I would think with QPI between the processors I would be able to satisfy ~5GB/s with out any trouble… but to your point:
(btw, numactl lets you control where your process runs and where it stores its memory) EDIT - was using physcpubind instead of cpunodebind originally… fixed results now.
I tested with the following commands, just now:
Unpinned performance is horrid off of either cpu. For Slot 6 It got a little better all off CPU 1 with pinned memory, but the Device-host is still slow… and a standard dell workstation (using similar generation i7) gets better speeds without using pinned memory.
Slot 2 was bad too though worse and better in places… I can’t trust this machine for benchmarking with such wild and poor results…
Could it be some other issue with the chipset? Furthermore, I have two (they are both new also) of these GPUs and they have the same behavior.

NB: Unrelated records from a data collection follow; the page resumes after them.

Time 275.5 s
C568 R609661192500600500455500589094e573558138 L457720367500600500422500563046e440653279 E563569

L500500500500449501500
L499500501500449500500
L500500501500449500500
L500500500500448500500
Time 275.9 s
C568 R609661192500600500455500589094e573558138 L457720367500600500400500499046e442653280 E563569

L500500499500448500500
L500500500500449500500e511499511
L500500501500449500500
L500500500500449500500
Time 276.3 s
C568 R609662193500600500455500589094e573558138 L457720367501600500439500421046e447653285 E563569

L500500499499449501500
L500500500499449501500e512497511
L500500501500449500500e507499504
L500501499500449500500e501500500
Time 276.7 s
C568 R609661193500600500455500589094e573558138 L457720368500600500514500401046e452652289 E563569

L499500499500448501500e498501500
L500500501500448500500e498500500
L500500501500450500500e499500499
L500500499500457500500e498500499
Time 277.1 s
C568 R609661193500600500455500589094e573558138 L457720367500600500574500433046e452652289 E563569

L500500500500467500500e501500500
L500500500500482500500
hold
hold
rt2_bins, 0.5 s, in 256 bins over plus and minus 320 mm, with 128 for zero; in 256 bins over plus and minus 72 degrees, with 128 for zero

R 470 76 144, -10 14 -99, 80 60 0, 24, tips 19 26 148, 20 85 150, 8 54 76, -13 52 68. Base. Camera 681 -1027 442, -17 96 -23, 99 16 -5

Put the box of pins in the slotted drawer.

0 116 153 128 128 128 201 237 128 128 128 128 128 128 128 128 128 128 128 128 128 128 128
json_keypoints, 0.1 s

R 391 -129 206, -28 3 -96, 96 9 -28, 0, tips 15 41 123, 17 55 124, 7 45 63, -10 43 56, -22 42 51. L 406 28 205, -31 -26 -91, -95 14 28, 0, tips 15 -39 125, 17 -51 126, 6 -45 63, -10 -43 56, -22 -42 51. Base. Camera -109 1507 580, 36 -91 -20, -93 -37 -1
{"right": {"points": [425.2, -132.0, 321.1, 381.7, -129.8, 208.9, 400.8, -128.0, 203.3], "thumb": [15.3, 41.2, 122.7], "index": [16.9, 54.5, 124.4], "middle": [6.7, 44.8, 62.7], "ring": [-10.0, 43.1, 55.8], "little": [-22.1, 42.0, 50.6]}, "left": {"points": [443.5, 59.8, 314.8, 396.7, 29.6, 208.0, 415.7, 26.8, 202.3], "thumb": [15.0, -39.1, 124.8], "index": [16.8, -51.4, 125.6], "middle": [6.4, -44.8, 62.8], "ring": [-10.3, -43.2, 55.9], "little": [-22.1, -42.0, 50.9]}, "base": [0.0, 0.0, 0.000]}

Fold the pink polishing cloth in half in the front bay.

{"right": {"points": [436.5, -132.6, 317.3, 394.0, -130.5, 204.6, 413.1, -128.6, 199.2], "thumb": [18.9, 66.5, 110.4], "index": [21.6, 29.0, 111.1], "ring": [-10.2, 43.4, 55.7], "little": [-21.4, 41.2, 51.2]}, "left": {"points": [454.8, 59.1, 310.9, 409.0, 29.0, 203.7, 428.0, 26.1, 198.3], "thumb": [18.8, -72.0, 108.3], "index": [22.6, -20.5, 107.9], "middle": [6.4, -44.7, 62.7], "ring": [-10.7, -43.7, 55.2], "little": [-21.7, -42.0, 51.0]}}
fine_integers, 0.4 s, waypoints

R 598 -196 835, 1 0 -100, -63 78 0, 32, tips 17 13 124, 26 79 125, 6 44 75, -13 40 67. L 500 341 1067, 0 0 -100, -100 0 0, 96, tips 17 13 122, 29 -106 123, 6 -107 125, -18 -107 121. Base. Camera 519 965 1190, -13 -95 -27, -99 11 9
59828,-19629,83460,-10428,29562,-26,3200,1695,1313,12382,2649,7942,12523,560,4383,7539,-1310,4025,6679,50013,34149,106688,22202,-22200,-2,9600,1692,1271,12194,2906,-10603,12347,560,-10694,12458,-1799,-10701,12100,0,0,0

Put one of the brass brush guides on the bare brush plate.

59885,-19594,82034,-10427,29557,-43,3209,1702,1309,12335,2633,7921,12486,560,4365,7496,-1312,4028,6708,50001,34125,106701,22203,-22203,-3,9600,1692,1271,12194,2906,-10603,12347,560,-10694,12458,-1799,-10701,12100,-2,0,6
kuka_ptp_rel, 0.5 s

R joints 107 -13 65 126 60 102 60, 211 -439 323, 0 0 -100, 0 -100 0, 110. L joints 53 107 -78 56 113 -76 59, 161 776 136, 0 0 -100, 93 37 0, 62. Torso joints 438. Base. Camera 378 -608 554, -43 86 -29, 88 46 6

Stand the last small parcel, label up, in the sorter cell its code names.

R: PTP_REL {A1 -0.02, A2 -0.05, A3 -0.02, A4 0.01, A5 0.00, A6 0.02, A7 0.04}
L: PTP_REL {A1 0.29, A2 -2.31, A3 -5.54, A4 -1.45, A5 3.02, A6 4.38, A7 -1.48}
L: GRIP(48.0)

To the OP - sorry if this is considered thread hi-jacking, but hopefully this gives you things to try as well.
Thanks Gert-Jan for testing two kinds of computers!
My CPU is Intel Q6600 and motherboard is ASUS P5E-VM DO
(||ASUS Global)
which has PCI-e v1.1.
A very old computer…
I guess this old CPU plus old PCI-e is the reason for my low transfer speed.